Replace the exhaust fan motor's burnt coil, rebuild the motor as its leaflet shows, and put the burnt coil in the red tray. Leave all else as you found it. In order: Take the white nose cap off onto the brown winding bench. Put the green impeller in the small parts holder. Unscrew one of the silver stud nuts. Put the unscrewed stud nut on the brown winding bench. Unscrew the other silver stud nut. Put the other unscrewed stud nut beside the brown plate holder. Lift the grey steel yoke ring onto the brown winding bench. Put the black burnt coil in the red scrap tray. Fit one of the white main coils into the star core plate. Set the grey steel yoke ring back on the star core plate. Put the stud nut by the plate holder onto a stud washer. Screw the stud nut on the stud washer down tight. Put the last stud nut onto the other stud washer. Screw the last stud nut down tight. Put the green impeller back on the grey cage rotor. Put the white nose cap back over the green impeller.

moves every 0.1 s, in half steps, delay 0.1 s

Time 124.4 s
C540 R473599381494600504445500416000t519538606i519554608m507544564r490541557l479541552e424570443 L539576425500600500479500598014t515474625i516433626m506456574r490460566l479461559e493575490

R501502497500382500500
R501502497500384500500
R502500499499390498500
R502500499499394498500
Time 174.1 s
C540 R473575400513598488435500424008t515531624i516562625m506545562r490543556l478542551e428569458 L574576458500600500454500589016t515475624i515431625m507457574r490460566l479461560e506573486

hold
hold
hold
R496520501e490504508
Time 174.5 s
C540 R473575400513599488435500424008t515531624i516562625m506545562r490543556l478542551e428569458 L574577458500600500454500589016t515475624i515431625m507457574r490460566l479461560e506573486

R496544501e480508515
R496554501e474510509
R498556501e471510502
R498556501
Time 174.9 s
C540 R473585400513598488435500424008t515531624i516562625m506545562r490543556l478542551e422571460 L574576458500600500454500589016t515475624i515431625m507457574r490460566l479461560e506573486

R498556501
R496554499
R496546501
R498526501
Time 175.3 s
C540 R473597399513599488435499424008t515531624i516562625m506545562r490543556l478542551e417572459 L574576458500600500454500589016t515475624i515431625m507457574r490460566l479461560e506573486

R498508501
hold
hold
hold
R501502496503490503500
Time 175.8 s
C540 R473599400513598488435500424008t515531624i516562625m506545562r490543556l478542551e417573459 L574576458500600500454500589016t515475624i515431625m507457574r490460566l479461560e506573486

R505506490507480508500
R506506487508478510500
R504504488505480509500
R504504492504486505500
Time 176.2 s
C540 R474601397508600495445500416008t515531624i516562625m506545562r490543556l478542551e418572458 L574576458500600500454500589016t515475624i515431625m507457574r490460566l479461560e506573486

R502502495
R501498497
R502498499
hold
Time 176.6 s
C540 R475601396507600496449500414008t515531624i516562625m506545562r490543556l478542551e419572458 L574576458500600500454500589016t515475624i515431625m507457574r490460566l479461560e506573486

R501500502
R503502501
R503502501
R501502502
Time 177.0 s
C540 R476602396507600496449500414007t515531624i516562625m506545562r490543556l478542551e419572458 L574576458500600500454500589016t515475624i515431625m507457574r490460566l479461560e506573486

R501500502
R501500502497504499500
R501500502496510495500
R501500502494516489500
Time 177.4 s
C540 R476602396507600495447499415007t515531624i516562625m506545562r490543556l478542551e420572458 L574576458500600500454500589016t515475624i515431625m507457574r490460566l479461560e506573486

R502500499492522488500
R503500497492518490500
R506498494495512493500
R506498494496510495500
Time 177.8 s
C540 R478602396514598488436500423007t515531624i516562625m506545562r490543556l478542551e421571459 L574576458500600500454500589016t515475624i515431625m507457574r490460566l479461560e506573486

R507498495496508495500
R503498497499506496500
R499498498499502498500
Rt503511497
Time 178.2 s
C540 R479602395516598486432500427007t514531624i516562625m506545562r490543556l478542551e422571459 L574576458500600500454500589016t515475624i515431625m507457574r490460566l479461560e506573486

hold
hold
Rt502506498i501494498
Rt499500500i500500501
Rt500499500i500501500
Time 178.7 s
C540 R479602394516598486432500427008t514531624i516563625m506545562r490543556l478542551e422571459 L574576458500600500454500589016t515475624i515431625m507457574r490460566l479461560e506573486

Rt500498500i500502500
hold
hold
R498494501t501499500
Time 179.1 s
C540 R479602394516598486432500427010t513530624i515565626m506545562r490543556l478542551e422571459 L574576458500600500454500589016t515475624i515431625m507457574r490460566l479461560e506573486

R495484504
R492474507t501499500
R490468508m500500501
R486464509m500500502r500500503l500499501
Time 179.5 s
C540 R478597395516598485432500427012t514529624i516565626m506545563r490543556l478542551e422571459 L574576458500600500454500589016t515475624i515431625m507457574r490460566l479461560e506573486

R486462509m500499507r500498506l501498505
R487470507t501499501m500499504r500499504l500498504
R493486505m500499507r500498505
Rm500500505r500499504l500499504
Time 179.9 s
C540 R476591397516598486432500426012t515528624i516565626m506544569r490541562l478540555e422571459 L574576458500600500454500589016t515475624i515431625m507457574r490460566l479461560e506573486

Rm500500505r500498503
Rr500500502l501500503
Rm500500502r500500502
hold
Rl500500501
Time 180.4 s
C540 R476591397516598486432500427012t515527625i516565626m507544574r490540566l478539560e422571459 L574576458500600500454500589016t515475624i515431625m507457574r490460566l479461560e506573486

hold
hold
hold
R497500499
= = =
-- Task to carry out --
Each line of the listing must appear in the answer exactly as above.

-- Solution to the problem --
Replace the exhaust fan motor's burnt coil, rebuild the motor as its leaflet shows, and put the burnt coil in the red tray. Leave all else as you found it. In order: Take the white nose cap off onto the brown winding bench. Put the green impeller in the small parts holder. Unscrew one of the silver stud nuts. Put the unscrewed stud nut on the brown winding bench. Unscrew the other silver stud nut. Put the other unscrewed stud nut beside the brown plate holder. Lift the grey steel yoke ring onto the brown winding bench. Put the black burnt coil in the red scrap tray. Fit one of the white main coils into the star core plate. Set the grey steel yoke ring back on the star core plate. Put the stud nut by the plate holder onto a stud washer. Screw the stud nut on the stud washer down tight. Put the last stud nut onto the other stud washer. Screw the last stud nut down tight. Put the green impeller back on the grey cage rotor. Put the white nose cap back over the green impeller.

moves every 0.1 s, in half steps, delay 0.1 s

Time 124.4 s
C540 R473599381494600504445500416000t519538606i519554608m507544564r490541557l479541552e424570443 L539576425500600500479500598014t515474625i516433626m506456574r490460566l479461559e493575490

R501502497500382500500
R501502497500384500500
R502500499499390498500
R502500499499394498500
Time 174.1 s
C540 R473575400513598488435500424008t515531624i516562625m506545562r490543556l478542551e428569458 L574576458500600500454500589016t515475624i515431625m507457574r490460566l479461560e506573486

hold
hold
hold
R496520501e490504508
Time 174.5 s
C540 R473575400513599488435500424008t515531624i516562625m506545562r490543556l478542551e428569458 L574577458500600500454500589016t515475624i515431625m507457574r490460566l479461560e506573486

R496544501e480508515
R496554501e474510509
R498556501e471510502
R498556501
Time 174.9 s
C540 R473585400513598488435500424008t515531624i516562625m506545562r490543556l478542551e422571460 L574576458500600500454500589016t515475624i515431625m507457574r490460566l479461560e506573486

R498556501
R496554499
R496546501
R498526501
Time 175.3 s
C540 R473597399513599488435499424008t515531624i516562625m506545562r490543556l478542551e417572459 L574576458500600500454500589016t515475624i515431625m507457574r490460566l479461560e506573486

R498508501
hold
hold
hold
R501502496503490503500
Time 175.8 s
C540 R473599400513598488435500424008t515531624i516562625m506545562r490543556l478542551e417573459 L574576458500600500454500589016t515475624i515431625m507457574r490460566l479461560e506573486

R505506490507480508500
R506506487508478510500
R504504488505480509500
R504504492504486505500
Time 176.2 s
C540 R474601397508600495445500416008t515531624i516562625m506545562r490543556l478542551e418572458 L574576458500600500454500589016t515475624i515431625m507457574r490460566l479461560e506573486

R502502495
R501498497
R502498499
hold
Time 176.6 s
C540 R475601396507600496449500414008t515531624i516562625m506545562r490543556l478542551e419572458 L574576458500600500454500589016t515475624i515431625m507457574r490460566l479461560e506573486

R501500502
R503502501
R503502501
R501502502
Time 177.0 s
C540 R476602396507600496449500414007t515531624i516562625m506545562r490543556l478542551e419572458 L574576458500600500454500589016t515475624i515431625m507457574r490460566l479461560e506573486

R501500502
R501500502497504499500
R501500502496510495500
R501500502494516489500
Time 177.4 s
C540 R476602396507600495447499415007t515531624i516562625m506545562r490543556l478542551e420572458 L574576458500600500454500589016t515475624i515431625m507457574r490460566l479461560e506573486

R502500499492522488500
R503500497492518490500
R506498494495512493500
R506498494496510495500
Time 177.8 s
C540 R478602396514598488436500423007t515531624i516562625m506545562r490543556l478542551e421571459 L574576458500600500454500589016t515475624i515431625m507457574r490460566l479461560e506573486

R507498495496508495500
R503498497499506496500
R499498498499502498500
Rt503511497
Time 178.2 s
C540 R479602395516598486432500427007t514531624i516562625m506545562r490543556l478542551e422571459 L574576458500600500454500589016t515475624i515431625m507457574r490460566l479461560e506573486

hold
hold
Rt502506498i501494498
Rt499500500i500500501
Rt500499500i500501500
Time 178.7 s
C540 R479602394516598486432500427008t514531624i516563625m506545562r490543556l478542551e422571459 L574576458500600500454500589016t515475624i515431625m507457574r490460566l479461560e506573486

Rt500498500i500502500
hold
hold
R498494501t501499500
Time 179.1 s
C540 R479602394516598486432500427010t513530624i515565626m506545562r490543556l478542551e422571459 L574576458500600500454500589016t515475624i515431625m507457574r490460566l479461560e506573486

R495484504
R492474507t501499500
R490468508m500500501
R486464509m500500502r500500503l500499501
Time 179.5 s
C540 R478597395516598485432500427012t514529624i516565626m506545563r490543556l478542551e422571459 L574576458500600500454500589016t515475624i515431625m507457574r490460566l479461560e506573486

R486462509m500499507r500498506l501498505
R487470507t501499501m500499504r500499504l500498504
R493486505m500499507r500498505
Rm500500505r500499504l500499504
Time 179.9 s
C540 R476591397516598486432500426012t515528624i516565626m506544569r490541562l478540555e422571459 L574576458500600500454500589016t515475624i515431625m507457574r490460566l479461560e506573486

Rm500500505r500498503
Rr500500502l501500503
Rm500500502r500500502
hold
Rl500500501
Time 180.4 s
C540 R476591397516598486432500427012t515527625i516565626m507544574r490540566l478539560e422571459 L574576458500600500454500589016t515475624i515431625m507457574r490460566l479461560e506573486

hold
hold
hold
R497500499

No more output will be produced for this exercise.